The other trial that I want to mention in the PSC world is called the Elmwood study. The Elmwood study was a phase 2 randomized control trial of elafibranor for PSC. In this study, patients who were eligible to study had large duct PSC and elevations of more than 1.5 of the upper limit of normal. There were stable background use of UDCA and also patients had IBD or stable IBD. Same exclusion criteria, decompensation from cirrhosis, ALT-AST more than 5 upper limit of normal, a platelet count of less than 100,000 in an eGFR of less than 60. The primary endpoint of this study was safety and tolerability of elafibranor with 80 and 120 milligrams compared to the placebo and the secondary endpoints were changing from baseline in the biochemistries and also changed from baseline into noninvasive markers of fibrosis.
Now the study looked like a randomization. There was 12 weeks of medication, both placebo, elafibranor, and elafibranor, and then everyone entered the open label study at week 12 to a week 108. When you look at baseline characteristics, the 3 groups— placebo, the elafibranor 80, and 120 were pretty similar.
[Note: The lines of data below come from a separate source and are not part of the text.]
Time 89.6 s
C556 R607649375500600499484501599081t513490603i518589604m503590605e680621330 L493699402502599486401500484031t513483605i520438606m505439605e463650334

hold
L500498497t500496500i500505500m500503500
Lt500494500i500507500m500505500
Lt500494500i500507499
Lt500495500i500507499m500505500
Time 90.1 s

Again, pointing out that the liver stiffness were as well as liver function, and also there were some kind of patient reported outcomes that were also very similar.
So the result of the Elmwood study was very interesting, and again, also positive, with a grain of salt, this is only a 12 -week study. We saw a difference in the alkaline phosphatase, if we look at compared to placebo versus 80 and 120, we saw changes from baseline more than 120 milligrams, which were significantly compared to the placebo group. And also, the liver stiffness or elastography was also compared. And again, this is only a 12-week study, but we saw in those patients who were treated with 120 milligrams of elafibranor had a stabilization or only an increase of 0.4 of kilopascals at 12 weeks. And finally, changes in their itching at baseline also were more significant in the elafibranor, both at 80 and 120 compared to the placebo.
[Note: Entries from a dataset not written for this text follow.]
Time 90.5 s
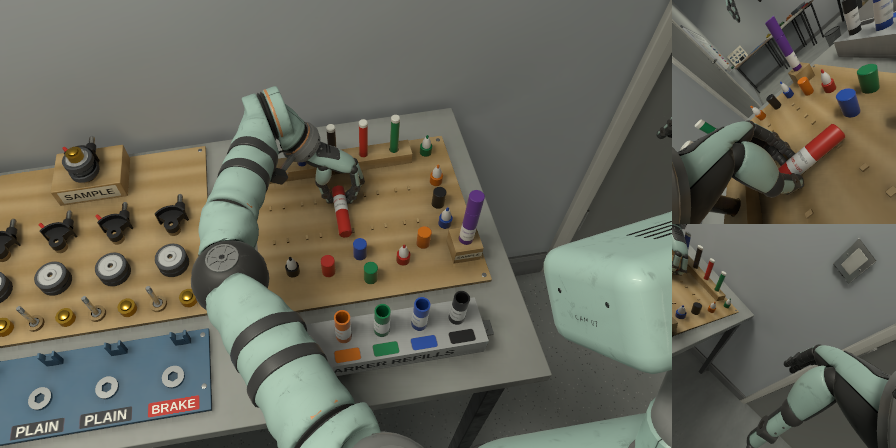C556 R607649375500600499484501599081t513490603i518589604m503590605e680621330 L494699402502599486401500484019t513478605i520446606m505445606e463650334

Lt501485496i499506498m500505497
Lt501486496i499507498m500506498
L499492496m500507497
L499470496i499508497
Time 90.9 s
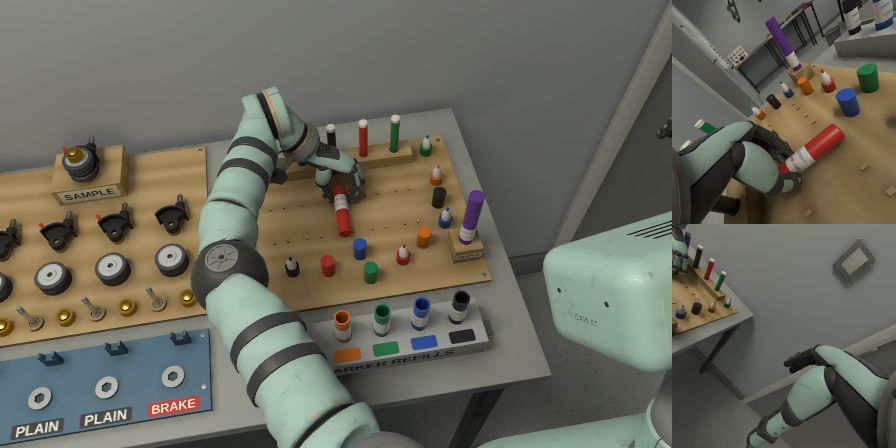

So finally the safety profile was pretty similar and not really significant AEs. So I would say in conclusion this was the first study showing that elafibranor was well tolerated over 12 weeks with over 95% of the patients going on to take part in the long-term extension. Significant improvement in elevations and stabilization of fibrosis, although we are just looking at 12 weeks of therapy. And we are seeing patient-related outcomes, data showed in patients with PSC that show a marked itch improvement. But again, this is, again, just a 12 -week data and not one of the primary endpoints.
So again with these 2 studies, we are really happy to say that we are making some progress in the PSC world and also we have different objectives and outcomes that we can use to hopefully get medications approved for this disease.